8 min read
Unlocking the future of your build system with Rust-based Turbo.
We've finished porting Turborepo, the high performance JavaScript and TypeScript build system, from Go to Rust. This lays the groundwork for better performance, improved stability, and powerful new features.
Here’s how we finished this port and shipped the first all-Rust version of turbo
.
Since last time
At the end of our previous article, we had completed the “Rust-Go-Rust sandwich”, or “Go sandwich” for short, and shipped it with some help from Zig. The sandwich allowed us to keep incrementally porting individual pieces of Turborepo. Since then, we ported more components such as:
File Hashing: Turborepo’s mechanism for creating a fingerprint of the content in your repository to make cache comparisons fast.

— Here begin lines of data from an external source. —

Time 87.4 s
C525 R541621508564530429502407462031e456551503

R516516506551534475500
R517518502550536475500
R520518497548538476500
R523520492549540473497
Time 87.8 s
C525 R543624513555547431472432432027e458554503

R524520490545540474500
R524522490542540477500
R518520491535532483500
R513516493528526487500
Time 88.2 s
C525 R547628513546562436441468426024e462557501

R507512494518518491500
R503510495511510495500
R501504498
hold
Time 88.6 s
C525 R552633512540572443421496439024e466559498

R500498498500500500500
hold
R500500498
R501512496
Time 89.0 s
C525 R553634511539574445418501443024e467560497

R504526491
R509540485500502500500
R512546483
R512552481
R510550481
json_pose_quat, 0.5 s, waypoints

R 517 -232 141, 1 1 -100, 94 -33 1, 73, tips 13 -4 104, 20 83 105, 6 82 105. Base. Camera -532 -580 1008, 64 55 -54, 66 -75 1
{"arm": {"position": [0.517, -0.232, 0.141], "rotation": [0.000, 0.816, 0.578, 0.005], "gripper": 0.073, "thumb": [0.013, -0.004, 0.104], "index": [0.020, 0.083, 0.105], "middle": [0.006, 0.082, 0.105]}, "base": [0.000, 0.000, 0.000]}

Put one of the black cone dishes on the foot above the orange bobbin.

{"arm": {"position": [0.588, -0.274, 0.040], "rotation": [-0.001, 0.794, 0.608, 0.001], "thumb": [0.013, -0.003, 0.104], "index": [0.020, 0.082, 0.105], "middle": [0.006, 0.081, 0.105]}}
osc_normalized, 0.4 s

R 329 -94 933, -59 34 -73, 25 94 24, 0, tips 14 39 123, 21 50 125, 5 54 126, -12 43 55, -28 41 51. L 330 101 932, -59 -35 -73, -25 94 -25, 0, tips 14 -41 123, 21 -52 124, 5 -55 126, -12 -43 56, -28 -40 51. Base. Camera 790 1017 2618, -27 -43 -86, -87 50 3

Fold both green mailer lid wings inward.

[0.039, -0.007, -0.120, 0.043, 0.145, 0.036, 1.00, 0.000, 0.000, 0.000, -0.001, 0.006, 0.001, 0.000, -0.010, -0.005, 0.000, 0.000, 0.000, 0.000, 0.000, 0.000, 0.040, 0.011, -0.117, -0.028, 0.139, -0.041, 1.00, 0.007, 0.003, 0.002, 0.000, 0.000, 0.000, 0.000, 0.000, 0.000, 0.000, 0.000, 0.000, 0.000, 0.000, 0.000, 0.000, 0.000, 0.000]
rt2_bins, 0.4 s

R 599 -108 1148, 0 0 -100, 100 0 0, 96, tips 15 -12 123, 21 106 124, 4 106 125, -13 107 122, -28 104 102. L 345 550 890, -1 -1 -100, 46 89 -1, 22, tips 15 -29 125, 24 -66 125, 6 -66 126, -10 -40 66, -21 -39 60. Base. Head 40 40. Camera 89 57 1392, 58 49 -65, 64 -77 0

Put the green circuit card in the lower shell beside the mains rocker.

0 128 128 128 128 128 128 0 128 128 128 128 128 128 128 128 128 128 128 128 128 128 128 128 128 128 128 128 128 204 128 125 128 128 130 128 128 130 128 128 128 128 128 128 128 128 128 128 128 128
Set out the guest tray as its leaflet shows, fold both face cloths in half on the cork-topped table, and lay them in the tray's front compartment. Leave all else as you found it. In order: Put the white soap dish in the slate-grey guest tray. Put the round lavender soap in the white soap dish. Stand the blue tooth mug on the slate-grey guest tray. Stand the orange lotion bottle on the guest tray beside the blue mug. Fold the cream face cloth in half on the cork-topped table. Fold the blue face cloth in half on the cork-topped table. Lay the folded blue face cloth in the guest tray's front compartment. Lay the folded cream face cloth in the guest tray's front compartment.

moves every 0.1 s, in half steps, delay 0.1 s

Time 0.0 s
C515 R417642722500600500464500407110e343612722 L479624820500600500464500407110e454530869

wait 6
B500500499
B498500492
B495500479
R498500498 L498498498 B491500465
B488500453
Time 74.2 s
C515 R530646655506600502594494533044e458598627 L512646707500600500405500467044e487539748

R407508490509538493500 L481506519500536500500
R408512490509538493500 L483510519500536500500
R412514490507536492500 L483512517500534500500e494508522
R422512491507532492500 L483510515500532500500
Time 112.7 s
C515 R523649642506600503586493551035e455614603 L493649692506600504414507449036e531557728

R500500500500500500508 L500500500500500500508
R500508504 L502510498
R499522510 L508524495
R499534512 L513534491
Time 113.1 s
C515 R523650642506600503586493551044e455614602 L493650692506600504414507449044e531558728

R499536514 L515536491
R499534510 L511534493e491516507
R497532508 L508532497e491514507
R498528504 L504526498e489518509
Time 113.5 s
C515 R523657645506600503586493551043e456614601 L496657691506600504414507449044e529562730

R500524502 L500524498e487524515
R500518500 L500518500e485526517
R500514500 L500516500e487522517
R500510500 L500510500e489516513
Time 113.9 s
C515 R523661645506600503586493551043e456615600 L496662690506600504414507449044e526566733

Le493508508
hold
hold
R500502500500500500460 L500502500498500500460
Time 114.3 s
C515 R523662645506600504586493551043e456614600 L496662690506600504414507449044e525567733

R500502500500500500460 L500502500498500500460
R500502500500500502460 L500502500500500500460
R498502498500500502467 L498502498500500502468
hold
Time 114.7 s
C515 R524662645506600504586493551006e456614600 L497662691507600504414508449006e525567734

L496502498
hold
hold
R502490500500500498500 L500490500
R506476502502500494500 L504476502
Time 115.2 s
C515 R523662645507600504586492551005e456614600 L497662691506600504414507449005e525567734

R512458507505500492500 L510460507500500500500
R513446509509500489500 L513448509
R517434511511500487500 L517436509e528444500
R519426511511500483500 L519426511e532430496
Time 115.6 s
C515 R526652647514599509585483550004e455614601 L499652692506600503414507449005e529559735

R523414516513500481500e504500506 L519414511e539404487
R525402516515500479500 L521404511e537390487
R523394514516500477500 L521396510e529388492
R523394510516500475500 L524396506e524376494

Lockfile analysis: If the dependencies installed in your repository change, Turborepo needs to account for it.
Cache Signature Verification: Add your own private key to file hashes for an additional layer of security.
Reaching the limits of the Go sandwich
However, as we completed these components, we started to reach the limit of what the sandwich could handle. For example, mixing asynchronous, multi-threaded code across languages wasn’t going to be viable. The Go sandwich got us to this point but, with so much of our code now moved to Rust, the sandwich had fulfilled its purpose.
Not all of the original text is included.